The Spokesperson stated that Sony Pictures indeed was an entity that was preparing for making one movie backing a terrorist ploy even as it injured DPRK leader's dignity via exploiting U.S.' hostile policy against DPRK. Softpedia.com reported this.

The Spokesman further stated that NDC wasn't aware about Sony Picture's base inside America as also what were its faults that led to the assault against it while simultaneously; the Commission didn't feel it should know the details. Securityweek.com published this, December 7, 2014.

For emphasizing NK government's non-involvement within the incident, NDC states that there's little information with the government regarding SPE's actions which annoyed the attackers apparently going by the name 'Guardians of Peace.'

An erstwhile U.S. representative to North Korea Joseph DeTrani lauded NK for always being honest in admitting/not admitting having a hand behind different attacks, albeit according to him, the country required modifying its policy. Readwrite.com published this, December 8, 2014.

A Recode report informs that the never-like-before breach has resulted in 4 unreleased movies from Sony getting leaked along with salary details about numerous staff members. Not only this, the attackers have re-threatened to harm Sony employees along with families, during the 1st-weekend of December 2014.

Read more... - North Korea Not Behi...
 
Fraudulent E-mails with Parliament Logo Doing the Rounds PDF Print E-mail
Written by Administrator   
Tuesday, 16 December 2014 16:00

According to a warning by South Africa situated Cape Town legislature, a scam electronic mail displaying the Parliament's logo is circulating online, published news24.com dated December 4, 2014.

The warning statement also notes that Parliament has no association with the fraudulent e-mail containing the emblem of the government as well as Parliament, published news24.com.

Actually, receivers of the scam message get informed that a successful verification has been performed of their "contract/inheritance/Winning [sic]" document and that they should send over their details.

They're also told that Nhlanhla Nene the Finance Minister on behalf of the government had given a direction regarding the way they would receive their payments.

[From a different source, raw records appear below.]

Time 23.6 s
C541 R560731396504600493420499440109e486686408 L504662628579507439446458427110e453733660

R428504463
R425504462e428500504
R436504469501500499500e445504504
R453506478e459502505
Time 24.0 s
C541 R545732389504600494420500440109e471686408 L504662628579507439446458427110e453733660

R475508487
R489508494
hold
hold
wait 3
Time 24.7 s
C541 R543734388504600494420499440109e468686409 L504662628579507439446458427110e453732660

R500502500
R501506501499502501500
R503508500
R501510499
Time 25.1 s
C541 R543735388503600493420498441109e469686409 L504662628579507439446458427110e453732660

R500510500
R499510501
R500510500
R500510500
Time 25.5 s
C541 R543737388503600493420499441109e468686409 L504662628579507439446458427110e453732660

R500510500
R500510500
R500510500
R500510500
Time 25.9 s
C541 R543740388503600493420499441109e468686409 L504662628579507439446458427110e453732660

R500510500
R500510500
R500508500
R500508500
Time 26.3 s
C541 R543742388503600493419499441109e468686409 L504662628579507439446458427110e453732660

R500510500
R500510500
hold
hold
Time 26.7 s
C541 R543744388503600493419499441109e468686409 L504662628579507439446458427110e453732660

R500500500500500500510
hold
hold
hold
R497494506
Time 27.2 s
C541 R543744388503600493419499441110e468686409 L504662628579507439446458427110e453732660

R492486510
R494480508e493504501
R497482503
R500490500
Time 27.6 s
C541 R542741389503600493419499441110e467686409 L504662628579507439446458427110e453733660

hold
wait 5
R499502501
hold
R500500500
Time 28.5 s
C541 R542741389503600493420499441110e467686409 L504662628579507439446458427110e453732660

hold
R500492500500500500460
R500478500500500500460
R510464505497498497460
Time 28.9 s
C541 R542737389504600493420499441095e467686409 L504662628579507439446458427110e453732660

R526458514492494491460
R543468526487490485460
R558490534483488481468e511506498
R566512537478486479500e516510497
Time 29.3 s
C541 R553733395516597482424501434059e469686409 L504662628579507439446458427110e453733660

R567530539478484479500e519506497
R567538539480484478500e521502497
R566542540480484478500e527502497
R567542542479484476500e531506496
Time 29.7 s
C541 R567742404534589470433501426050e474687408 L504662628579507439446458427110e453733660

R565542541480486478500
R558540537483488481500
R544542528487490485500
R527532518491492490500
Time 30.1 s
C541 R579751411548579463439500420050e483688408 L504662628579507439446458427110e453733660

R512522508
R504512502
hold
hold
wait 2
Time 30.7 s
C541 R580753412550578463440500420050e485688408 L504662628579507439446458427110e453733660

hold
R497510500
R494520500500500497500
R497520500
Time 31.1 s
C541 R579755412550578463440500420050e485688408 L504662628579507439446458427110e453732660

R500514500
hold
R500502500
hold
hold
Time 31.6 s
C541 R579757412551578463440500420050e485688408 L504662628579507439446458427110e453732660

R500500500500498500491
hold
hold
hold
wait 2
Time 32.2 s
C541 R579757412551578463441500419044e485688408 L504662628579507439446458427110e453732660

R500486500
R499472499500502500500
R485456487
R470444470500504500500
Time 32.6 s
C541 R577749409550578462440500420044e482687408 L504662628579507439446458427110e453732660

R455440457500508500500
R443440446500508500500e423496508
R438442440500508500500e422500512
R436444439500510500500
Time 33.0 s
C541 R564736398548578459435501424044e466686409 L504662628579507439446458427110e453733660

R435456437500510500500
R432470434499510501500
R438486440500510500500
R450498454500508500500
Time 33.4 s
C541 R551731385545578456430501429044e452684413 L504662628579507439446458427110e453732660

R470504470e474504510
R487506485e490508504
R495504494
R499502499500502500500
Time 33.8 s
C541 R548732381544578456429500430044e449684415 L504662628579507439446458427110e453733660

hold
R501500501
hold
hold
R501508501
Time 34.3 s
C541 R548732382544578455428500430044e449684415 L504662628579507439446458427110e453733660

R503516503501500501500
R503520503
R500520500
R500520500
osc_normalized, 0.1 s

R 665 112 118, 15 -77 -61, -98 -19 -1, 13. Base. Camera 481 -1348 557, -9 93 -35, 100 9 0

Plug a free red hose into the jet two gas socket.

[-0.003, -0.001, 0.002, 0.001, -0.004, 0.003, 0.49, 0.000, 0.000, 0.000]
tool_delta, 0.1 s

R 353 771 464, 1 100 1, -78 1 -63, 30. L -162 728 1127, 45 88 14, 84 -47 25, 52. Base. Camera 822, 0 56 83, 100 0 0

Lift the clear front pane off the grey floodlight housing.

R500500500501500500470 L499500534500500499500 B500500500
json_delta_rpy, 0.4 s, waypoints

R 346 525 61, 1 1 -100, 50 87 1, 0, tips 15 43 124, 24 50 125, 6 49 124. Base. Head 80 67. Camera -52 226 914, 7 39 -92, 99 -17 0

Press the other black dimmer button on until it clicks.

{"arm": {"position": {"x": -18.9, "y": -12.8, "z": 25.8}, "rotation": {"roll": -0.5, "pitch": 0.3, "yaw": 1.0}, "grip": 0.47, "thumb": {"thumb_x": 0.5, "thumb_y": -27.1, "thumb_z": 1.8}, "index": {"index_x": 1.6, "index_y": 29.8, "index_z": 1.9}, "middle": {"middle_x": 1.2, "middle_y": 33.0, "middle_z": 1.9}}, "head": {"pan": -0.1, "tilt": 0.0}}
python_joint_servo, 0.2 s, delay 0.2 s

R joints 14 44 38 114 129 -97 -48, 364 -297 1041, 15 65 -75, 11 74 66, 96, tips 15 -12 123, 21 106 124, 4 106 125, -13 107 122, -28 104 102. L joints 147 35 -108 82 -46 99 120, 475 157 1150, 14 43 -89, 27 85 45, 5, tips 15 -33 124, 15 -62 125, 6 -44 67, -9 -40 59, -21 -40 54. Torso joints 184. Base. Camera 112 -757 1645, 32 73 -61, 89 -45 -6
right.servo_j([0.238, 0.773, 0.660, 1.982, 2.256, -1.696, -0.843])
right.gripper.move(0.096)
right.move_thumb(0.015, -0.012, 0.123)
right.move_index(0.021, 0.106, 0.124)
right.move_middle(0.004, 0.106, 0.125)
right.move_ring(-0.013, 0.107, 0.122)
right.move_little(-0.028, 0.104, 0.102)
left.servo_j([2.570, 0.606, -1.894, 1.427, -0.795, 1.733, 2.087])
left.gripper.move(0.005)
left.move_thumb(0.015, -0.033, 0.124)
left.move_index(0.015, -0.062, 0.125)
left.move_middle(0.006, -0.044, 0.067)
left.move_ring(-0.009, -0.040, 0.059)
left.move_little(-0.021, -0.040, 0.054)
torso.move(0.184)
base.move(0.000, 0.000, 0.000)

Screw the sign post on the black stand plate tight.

According to Parliament, the e-mail's signatory apparently is the Deputy Finance Minister Mr. Mcebisi Jonas; however, as per the e-mail, he's Chairperson of the Finance Portfolio Committee.

The Parliament adds that scam e-mails of the same kind have been noticed during earlier years after which the latest sample is also circulating.

It has therefore directed the public towards overlooking such e-mails.

Worryingly, it's because of the aforementioned kind of scam e-mails that spam has been on an increase on the Internet, security analysts explain after examining the currently going fake e-mail run.

If there's copying of identity of any government department, required diligence is essential. So incase anybody receives letter asserting it's from that department then he should diligently determine if the letter is authentic via directly talking to the department through established and dependable sources.

Specialists state that the above fraudsters are extremely persuasive while remaining active. Their strategy is highly advanced and so extremely effective in fooling people or entities.

Consequently, users are advised not to get duped via cunning e-mails, refined web-link labels, or similar attachments. It's best nobody ever clicks web-links else takes down files from unknown sourced electronic mails, as it isn't necessary that a web-link will take onto the destination it claims for taking. Indeed, for knowing the real destination of a web-link, one can right-click by placing the cursor on it followed with copying and pasting the URL address into his PC's notepad as one of the ways, specialists conclude.